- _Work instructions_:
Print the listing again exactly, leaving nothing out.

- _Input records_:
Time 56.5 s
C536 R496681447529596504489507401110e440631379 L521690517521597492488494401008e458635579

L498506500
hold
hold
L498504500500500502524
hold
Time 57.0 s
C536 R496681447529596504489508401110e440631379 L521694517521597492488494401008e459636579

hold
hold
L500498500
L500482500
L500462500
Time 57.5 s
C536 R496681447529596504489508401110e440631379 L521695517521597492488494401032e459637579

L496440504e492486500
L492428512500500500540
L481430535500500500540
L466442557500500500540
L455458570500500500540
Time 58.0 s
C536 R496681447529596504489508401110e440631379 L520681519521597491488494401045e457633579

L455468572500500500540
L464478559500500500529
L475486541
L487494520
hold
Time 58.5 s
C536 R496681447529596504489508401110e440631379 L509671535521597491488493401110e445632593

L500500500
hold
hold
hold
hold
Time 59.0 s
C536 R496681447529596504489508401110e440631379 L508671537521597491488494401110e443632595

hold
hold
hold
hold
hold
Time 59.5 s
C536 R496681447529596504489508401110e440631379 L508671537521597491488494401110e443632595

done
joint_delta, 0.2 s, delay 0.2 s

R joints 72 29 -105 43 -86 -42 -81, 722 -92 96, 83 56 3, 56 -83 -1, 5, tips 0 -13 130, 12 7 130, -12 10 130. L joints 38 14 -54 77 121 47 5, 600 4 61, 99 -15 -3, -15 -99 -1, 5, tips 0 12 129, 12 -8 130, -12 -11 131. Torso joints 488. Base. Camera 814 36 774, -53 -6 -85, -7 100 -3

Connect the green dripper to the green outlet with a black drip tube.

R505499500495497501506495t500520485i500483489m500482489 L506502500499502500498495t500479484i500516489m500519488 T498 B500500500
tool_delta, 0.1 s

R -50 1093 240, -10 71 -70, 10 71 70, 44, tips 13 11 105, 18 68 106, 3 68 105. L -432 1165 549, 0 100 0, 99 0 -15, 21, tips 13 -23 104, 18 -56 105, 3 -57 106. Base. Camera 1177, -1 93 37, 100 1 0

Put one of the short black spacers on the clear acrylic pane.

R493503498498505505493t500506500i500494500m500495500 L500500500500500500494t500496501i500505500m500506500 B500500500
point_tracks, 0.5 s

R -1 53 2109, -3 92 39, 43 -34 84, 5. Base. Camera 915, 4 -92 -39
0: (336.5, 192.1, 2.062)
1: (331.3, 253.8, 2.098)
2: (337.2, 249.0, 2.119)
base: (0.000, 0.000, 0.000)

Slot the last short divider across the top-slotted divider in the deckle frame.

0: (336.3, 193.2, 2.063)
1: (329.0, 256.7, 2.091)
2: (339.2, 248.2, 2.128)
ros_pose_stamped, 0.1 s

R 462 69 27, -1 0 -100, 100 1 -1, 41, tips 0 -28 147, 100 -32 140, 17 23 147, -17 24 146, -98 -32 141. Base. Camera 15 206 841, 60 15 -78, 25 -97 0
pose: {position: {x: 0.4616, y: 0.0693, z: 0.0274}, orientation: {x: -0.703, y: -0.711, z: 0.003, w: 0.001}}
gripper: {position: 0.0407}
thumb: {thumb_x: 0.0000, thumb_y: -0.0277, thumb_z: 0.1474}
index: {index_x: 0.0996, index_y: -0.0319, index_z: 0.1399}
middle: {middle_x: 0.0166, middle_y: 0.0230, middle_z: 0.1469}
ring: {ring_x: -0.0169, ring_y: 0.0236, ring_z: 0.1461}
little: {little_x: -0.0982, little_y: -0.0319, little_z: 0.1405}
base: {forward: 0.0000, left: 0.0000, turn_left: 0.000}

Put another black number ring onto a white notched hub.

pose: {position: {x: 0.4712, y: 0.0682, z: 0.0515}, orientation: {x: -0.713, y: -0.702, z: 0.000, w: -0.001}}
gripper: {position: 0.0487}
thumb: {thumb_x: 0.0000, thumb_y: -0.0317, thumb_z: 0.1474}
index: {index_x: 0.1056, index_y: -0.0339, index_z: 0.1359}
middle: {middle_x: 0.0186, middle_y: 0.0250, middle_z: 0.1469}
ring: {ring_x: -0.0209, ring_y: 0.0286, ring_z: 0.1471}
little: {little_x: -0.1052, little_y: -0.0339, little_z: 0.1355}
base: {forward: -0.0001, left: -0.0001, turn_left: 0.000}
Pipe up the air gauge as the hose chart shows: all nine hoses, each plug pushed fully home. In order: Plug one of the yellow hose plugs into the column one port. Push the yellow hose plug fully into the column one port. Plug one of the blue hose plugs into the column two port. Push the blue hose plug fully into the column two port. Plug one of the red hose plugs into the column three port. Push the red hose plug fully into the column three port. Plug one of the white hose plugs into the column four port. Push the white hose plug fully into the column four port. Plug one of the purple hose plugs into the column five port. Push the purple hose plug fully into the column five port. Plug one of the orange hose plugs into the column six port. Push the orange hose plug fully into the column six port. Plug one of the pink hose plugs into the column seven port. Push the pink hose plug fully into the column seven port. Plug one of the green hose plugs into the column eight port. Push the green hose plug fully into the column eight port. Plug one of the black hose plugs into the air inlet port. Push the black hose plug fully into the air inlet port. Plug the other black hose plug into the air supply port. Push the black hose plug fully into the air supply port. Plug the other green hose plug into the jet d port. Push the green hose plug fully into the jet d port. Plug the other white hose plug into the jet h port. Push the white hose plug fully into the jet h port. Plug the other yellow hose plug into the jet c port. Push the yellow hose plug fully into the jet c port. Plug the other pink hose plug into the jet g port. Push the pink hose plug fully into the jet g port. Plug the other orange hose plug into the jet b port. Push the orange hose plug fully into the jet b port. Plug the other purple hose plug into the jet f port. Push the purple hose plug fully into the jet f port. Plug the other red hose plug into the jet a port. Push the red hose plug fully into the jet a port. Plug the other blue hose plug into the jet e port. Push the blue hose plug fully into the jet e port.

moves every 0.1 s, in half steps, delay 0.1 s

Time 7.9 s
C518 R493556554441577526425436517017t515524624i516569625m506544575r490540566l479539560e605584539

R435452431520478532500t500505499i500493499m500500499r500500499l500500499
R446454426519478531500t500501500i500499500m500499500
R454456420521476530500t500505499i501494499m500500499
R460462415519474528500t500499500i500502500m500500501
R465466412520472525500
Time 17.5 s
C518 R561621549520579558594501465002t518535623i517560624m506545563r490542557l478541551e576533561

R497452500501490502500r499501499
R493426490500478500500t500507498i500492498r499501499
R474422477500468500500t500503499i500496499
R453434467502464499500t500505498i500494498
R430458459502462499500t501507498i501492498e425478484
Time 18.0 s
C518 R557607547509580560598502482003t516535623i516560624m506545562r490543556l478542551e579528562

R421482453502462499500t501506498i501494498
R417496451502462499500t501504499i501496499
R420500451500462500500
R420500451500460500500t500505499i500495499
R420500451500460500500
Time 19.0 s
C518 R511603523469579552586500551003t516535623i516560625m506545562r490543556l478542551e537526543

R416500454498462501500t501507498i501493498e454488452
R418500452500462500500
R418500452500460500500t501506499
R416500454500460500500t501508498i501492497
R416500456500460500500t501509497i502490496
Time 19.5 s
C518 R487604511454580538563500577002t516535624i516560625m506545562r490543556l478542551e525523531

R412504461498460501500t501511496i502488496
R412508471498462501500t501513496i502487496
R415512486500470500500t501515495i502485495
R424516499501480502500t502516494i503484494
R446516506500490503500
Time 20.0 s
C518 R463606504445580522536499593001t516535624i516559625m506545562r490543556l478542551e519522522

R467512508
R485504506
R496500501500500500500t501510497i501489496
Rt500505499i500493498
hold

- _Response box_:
Time 56.5 s
C536 R496681447529596504489507401110e440631379 L521690517521597492488494401008e458635579

L498506500
hold
hold
L498504500500500502524
hold
Time 57.0 s
C536 R496681447529596504489508401110e440631379 L521694517521597492488494401008e459636579

hold
hold
L500498500
L500482500
L500462500
Time 57.5 s
C536 R496681447529596504489508401110e440631379 L521695517521597492488494401032e459637579

L496440504e492486500
L492428512500500500540
L481430535500500500540
L466442557500500500540
L455458570500500500540
Time 58.0 s
C536 R496681447529596504489508401110e440631379 L520681519521597491488494401045e457633579

L455468572500500500540
L464478559500500500529
L475486541
L487494520
hold
Time 58.5 s
C536 R496681447529596504489508401110e440631379 L509671535521597491488493401110e445632593

L500500500
hold
hold
hold
hold
Time 59.0 s
C536 R496681447529596504489508401110e440631379 L508671537521597491488494401110e443632595

hold
hold
hold
hold
hold
Time 59.5 s
C536 R496681447529596504489508401110e440631379 L508671537521597491488494401110e443632595

done
joint_delta, 0.2 s, delay 0.2 s

R joints 72 29 -105 43 -86 -42 -81, 722 -92 96, 83 56 3, 56 -83 -1, 5, tips 0 -13 130, 12 7 130, -12 10 130. L joints 38 14 -54 77 121 47 5, 600 4 61, 99 -15 -3, -15 -99 -1, 5, tips 0 12 129, 12 -8 130, -12 -11 131. Torso joints 488. Base. Camera 814 36 774, -53 -6 -85, -7 100 -3

Connect the green dripper to the green outlet with a black drip tube.

R505499500495497501506495t500520485i500483489m500482489 L506502500499502500498495t500479484i500516489m500519488 T498 B500500500
tool_delta, 0.1 s

R -50 1093 240, -10 71 -70, 10 71 70, 44, tips 13 11 105, 18 68 106, 3 68 105. L -432 1165 549, 0 100 0, 99 0 -15, 21, tips 13 -23 104, 18 -56 105, 3 -57 106. Base. Camera 1177, -1 93 37, 100 1 0

Put one of the short black spacers on the clear acrylic pane.

R493503498498505505493t500506500i500494500m500495500 L500500500500500500494t500496501i500505500m500506500 B500500500
point_tracks, 0.5 s

R -1 53 2109, -3 92 39, 43 -34 84, 5. Base. Camera 915, 4 -92 -39
0: (336.5, 192.1, 2.062)
1: (331.3, 253.8, 2.098)
2: (337.2, 249.0, 2.119)
base: (0.000, 0.000, 0.000)

Slot the last short divider across the top-slotted divider in the deckle frame.

0: (336.3, 193.2, 2.063)
1: (329.0, 256.7, 2.091)
2: (339.2, 248.2, 2.128)
ros_pose_stamped, 0.1 s

R 462 69 27, -1 0 -100, 100 1 -1, 41, tips 0 -28 147, 100 -32 140, 17 23 147, -17 24 146, -98 -32 141. Base. Camera 15 206 841, 60 15 -78, 25 -97 0
pose: {position: {x: 0.4616, y: 0.0693, z: 0.0274}, orientation: {x: -0.703, y: -0.711, z: 0.003, w: 0.001}}
gripper: {position: 0.0407}
thumb: {thumb_x: 0.0000, thumb_y: -0.0277, thumb_z: 0.1474}
index: {index_x: 0.0996, index_y: -0.0319, index_z: 0.1399}
middle: {middle_x: 0.0166, middle_y: 0.0230, middle_z: 0.1469}
ring: {ring_x: -0.0169, ring_y: 0.0236, ring_z: 0.1461}
little: {little_x: -0.0982, little_y: -0.0319, little_z: 0.1405}
base: {forward: 0.0000, left: 0.0000, turn_left: 0.000}

Put another black number ring onto a white notched hub.

pose: {position: {x: 0.4712, y: 0.0682, z: 0.0515}, orientation: {x: -0.713, y: -0.702, z: 0.000, w: -0.001}}
gripper: {position: 0.0487}
thumb: {thumb_x: 0.0000, thumb_y: -0.0317, thumb_z: 0.1474}
index: {index_x: 0.1056, index_y: -0.0339, index_z: 0.1359}
middle: {middle_x: 0.0186, middle_y: 0.0250, middle_z: 0.1469}
ring: {ring_x: -0.0209, ring_y: 0.0286, ring_z: 0.1471}
little: {little_x: -0.1052, little_y: -0.0339, little_z: 0.1355}
base: {forward: -0.0001, left: -0.0001, turn_left: 0.000}
Pipe up the air gauge as the hose chart shows: all nine hoses, each plug pushed fully home. In order: Plug one of the yellow hose plugs into the column one port. Push the yellow hose plug fully into the column one port. Plug one of the blue hose plugs into the column two port. Push the blue hose plug fully into the column two port. Plug one of the red hose plugs into the column three port. Push the red hose plug fully into the column three port. Plug one of the white hose plugs into the column four port. Push the white hose plug fully into the column four port. Plug one of the purple hose plugs into the column five port. Push the purple hose plug fully into the column five port. Plug one of the orange hose plugs into the column six port. Push the orange hose plug fully into the column six port. Plug one of the pink hose plugs into the column seven port. Push the pink hose plug fully into the column seven port. Plug one of the green hose plugs into the column eight port. Push the green hose plug fully into the column eight port. Plug one of the black hose plugs into the air inlet port. Push the black hose plug fully into the air inlet port. Plug the other black hose plug into the air supply port. Push the black hose plug fully into the air supply port. Plug the other green hose plug into the jet d port. Push the green hose plug fully into the jet d port. Plug the other white hose plug into the jet h port. Push the white hose plug fully into the jet h port. Plug the other yellow hose plug into the jet c port. Push the yellow hose plug fully into the jet c port. Plug the other pink hose plug into the jet g port. Push the pink hose plug fully into the jet g port. Plug the other orange hose plug into the jet b port. Push the orange hose plug fully into the jet b port. Plug the other purple hose plug into the jet f port. Push the purple hose plug fully into the jet f port. Plug the other red hose plug into the jet a port. Push the red hose plug fully into the jet a port. Plug the other blue hose plug into the jet e port. Push the blue hose plug fully into the jet e port.

moves every 0.1 s, in half steps, delay 0.1 s

Time 7.9 s
C518 R493556554441577526425436517017t515524624i516569625m506544575r490540566l479539560e605584539

R435452431520478532500t500505499i500493499m500500499r500500499l500500499
R446454426519478531500t500501500i500499500m500499500
R454456420521476530500t500505499i501494499m500500499
R460462415519474528500t500499500i500502500m500500501
R465466412520472525500
Time 17.5 s
C518 R561621549520579558594501465002t518535623i517560624m506545563r490542557l478541551e576533561

R497452500501490502500r499501499
R493426490500478500500t500507498i500492498r499501499
R474422477500468500500t500503499i500496499
R453434467502464499500t500505498i500494498
R430458459502462499500t501507498i501492498e425478484
Time 18.0 s
C518 R557607547509580560598502482003t516535623i516560624m506545562r490543556l478542551e579528562

R421482453502462499500t501506498i501494498
R417496451502462499500t501504499i501496499
R420500451500462500500
R420500451500460500500t500505499i500495499
R420500451500460500500
Time 19.0 s
C518 R511603523469579552586500551003t516535623i516560625m506545562r490543556l478542551e537526543

R416500454498462501500t501507498i501493498e454488452
R418500452500462500500
R418500452500460500500t501506499
R416500454500460500500t501508498i501492497
R416500456500460500500t501509497i502490496
Time 19.5 s
C518 R487604511454580538563500577002t516535624i516560625m506545562r490543556l478542551e525523531

R412504461498460501500t501511496i502488496
R412508471498462501500t501513496i502487496
R415512486500470500500t501515495i502485495
R424516499501480502500t502516494i503484494
R446516506500490503500
Time 20.0 s
C518 R463606504445580522536499593001t516535624i516559625m506545562r490543556l478542551e519522522

R467512508
R485504506
R496500501500500500500t501510497i501489496
Rt500505499i500493498
hold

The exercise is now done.